Mendengar kejayusan Felish, Flash langsung melempar bantal bulu kewajah Felish.

"Dinner noh sama bantal, Haha." Flash berdiri. Sembari tertawa keras.

"Dasar elo ya..." Felish terkesiap, cewek itu langsung berlari mengejar Flash. Tapi apa daya, Flash langsung pergi kearah kamarnya, melompati pembatas balkon dan mengunci rapat-rapat pintu balkon nya sehingga Felish tidak bisa masuk.

Dari balik pintu kaca balkon Flash. Felish merengut sebal. Flash yang merasa tingkahnya udah kayak anak-anak langsung membuka pintu balkon dan menghampiri Felish didepan pintu balkon nya.

Cowok itu langsung memeluk Felish. "Iya, iya, nanti kita dinner bareng." Flash mengusap rambut Felish.

Seulas senyum terukir di bibir Felish. "Janji ya." Felish mengulurkan jari kelingkingnya yang dibalas kaitan jari kelingking oleh Flash.
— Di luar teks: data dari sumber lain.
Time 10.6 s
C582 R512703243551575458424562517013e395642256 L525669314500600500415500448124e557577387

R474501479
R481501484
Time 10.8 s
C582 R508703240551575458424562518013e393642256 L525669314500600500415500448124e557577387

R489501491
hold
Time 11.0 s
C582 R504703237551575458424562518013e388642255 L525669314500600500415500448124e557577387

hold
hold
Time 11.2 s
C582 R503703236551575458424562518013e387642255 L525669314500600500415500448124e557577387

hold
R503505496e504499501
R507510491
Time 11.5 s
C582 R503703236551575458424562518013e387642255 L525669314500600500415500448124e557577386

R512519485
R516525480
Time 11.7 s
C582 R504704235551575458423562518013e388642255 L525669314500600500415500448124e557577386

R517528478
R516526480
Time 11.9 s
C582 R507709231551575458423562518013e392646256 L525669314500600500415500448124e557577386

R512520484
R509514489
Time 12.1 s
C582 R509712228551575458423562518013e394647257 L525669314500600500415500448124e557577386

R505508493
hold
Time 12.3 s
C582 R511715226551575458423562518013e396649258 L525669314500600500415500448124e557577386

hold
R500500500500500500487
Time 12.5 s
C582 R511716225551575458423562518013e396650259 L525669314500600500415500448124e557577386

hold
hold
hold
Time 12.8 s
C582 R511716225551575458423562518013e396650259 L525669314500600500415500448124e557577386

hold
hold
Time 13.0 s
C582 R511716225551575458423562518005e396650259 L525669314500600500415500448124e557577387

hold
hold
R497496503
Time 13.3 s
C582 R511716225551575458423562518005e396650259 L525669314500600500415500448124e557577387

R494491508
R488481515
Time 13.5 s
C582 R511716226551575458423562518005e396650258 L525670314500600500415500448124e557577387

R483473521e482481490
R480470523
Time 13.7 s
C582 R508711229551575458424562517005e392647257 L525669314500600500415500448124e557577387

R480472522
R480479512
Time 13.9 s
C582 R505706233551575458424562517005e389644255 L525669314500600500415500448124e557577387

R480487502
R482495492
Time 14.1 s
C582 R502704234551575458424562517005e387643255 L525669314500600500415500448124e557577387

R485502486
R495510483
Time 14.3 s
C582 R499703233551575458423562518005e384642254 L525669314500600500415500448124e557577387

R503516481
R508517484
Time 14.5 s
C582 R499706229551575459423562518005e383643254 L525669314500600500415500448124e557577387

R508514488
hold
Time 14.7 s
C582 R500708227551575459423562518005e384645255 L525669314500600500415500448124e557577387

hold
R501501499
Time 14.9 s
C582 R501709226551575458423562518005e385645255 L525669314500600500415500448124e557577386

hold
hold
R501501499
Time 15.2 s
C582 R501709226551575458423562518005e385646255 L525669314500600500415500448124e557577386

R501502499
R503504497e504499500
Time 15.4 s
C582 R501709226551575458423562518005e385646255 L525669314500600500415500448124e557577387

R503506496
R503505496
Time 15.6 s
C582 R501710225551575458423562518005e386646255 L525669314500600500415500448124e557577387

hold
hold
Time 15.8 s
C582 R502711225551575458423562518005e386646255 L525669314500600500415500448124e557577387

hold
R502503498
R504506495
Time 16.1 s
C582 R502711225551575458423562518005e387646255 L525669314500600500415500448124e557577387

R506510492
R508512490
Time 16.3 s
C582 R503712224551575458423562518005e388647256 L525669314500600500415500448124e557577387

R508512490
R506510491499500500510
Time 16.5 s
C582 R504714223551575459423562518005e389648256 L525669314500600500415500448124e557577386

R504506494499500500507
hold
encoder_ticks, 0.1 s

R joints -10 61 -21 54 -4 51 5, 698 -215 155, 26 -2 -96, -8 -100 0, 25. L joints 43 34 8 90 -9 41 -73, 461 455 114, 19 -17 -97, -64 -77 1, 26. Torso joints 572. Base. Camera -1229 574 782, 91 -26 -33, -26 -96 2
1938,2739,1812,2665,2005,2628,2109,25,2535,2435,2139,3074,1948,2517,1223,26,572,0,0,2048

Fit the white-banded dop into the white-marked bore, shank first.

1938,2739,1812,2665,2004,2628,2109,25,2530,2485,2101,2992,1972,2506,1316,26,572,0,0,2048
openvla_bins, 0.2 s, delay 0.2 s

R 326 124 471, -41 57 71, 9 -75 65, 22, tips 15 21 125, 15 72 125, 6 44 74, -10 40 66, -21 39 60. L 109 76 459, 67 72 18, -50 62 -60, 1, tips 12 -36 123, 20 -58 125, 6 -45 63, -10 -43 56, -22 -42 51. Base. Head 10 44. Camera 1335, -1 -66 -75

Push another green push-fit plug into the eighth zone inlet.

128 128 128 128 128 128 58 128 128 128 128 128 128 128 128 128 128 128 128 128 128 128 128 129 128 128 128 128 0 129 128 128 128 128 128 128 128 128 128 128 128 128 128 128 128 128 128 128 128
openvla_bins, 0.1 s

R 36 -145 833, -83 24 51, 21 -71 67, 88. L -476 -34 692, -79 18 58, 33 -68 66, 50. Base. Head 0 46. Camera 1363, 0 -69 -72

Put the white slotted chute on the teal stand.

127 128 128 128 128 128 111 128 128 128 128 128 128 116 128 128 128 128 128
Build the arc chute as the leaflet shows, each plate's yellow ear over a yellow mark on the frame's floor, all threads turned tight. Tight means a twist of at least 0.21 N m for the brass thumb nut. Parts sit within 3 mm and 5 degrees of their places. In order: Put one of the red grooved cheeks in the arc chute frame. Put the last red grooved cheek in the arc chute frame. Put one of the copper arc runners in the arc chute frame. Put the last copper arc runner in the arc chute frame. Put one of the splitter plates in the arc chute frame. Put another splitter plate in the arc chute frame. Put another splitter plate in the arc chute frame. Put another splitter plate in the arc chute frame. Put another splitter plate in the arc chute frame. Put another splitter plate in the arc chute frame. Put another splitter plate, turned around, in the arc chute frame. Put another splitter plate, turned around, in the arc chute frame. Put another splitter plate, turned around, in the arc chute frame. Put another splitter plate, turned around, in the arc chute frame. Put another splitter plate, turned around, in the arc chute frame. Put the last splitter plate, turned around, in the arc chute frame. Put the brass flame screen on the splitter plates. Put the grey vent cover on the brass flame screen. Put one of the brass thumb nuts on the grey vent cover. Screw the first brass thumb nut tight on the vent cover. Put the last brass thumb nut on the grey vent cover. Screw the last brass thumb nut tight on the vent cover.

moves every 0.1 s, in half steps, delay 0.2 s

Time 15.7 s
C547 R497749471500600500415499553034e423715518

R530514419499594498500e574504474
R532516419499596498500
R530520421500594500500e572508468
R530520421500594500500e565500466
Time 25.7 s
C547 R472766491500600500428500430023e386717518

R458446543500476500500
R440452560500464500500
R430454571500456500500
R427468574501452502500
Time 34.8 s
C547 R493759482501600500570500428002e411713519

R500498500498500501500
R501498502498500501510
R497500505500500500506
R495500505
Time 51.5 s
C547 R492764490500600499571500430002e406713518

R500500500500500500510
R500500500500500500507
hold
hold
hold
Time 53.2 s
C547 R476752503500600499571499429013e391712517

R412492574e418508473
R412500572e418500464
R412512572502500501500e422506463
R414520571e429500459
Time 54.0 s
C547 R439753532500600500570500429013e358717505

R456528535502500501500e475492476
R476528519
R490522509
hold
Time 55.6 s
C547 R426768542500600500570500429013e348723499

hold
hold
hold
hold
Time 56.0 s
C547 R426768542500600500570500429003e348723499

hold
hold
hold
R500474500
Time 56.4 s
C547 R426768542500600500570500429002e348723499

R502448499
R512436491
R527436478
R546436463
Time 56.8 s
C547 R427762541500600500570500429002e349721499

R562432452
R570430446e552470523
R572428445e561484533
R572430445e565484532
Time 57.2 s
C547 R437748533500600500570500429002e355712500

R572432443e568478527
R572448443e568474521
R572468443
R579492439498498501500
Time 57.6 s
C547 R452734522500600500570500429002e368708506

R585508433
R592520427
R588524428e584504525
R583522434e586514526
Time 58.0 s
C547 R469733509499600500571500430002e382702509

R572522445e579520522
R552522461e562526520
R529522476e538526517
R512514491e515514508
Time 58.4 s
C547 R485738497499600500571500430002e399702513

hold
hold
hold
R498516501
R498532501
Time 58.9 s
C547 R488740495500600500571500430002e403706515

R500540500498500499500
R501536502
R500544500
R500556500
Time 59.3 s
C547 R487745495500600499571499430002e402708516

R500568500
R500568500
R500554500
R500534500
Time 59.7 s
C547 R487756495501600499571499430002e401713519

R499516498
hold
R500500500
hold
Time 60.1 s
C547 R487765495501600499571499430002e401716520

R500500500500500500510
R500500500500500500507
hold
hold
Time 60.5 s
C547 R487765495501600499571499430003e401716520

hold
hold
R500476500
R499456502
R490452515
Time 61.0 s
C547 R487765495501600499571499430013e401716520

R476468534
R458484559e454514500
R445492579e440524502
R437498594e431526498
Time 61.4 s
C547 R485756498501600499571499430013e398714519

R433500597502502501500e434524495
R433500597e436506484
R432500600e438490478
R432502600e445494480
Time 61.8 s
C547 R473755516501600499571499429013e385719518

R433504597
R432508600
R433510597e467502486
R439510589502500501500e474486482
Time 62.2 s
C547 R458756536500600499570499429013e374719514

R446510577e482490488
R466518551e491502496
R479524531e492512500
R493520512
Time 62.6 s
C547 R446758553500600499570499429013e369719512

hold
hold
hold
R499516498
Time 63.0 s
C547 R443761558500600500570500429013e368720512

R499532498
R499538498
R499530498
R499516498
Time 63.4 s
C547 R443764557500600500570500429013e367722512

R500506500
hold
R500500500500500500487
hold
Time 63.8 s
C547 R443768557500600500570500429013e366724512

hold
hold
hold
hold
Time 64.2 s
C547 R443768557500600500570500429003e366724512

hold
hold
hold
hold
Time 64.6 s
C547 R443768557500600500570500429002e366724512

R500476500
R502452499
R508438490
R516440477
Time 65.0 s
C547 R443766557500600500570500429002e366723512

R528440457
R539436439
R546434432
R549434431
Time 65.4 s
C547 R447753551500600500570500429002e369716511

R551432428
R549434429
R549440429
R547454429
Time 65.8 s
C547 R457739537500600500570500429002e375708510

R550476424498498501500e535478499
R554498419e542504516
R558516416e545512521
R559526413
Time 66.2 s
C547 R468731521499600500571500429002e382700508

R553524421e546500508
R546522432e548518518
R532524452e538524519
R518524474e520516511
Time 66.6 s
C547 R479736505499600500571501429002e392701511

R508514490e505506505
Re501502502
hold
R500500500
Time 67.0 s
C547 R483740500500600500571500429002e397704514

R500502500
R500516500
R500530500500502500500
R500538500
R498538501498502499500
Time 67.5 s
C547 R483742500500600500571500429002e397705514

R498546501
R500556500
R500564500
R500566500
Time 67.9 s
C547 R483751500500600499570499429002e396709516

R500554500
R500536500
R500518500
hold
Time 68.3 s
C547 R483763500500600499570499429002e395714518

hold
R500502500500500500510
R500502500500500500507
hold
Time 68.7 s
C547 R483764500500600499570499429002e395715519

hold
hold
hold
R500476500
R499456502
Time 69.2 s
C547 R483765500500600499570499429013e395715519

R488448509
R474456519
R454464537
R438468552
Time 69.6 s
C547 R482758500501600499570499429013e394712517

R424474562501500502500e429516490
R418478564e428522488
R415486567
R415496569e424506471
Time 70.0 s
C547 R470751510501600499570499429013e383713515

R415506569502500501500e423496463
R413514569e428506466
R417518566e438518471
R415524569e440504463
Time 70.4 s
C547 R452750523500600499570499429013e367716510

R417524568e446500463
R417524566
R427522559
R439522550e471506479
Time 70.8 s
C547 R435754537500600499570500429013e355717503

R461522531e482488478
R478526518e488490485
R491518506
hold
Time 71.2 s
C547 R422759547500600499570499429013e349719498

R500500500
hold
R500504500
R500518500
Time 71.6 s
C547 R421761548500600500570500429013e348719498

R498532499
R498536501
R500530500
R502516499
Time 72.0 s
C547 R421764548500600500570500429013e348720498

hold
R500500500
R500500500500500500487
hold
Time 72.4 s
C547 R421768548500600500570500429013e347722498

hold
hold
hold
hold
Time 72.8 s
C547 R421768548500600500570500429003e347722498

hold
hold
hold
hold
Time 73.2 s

"Tapi boong." Flash nyengir sambil mengendurkan pelukannya.

Sontak Felish jadi bete lagi.

"Flash... lo php-in gue." Felish merengek. Sedangkan Flash terkekeh dan kembali memeluk Felish.

Nyaman. Rasanya Felish gak mau lepasin pelukan itu. Felish membalas pelukan dari Flash.

***
Gak tau mau ngomong apa. Seneng aja gue nulis author note. Wkwkw.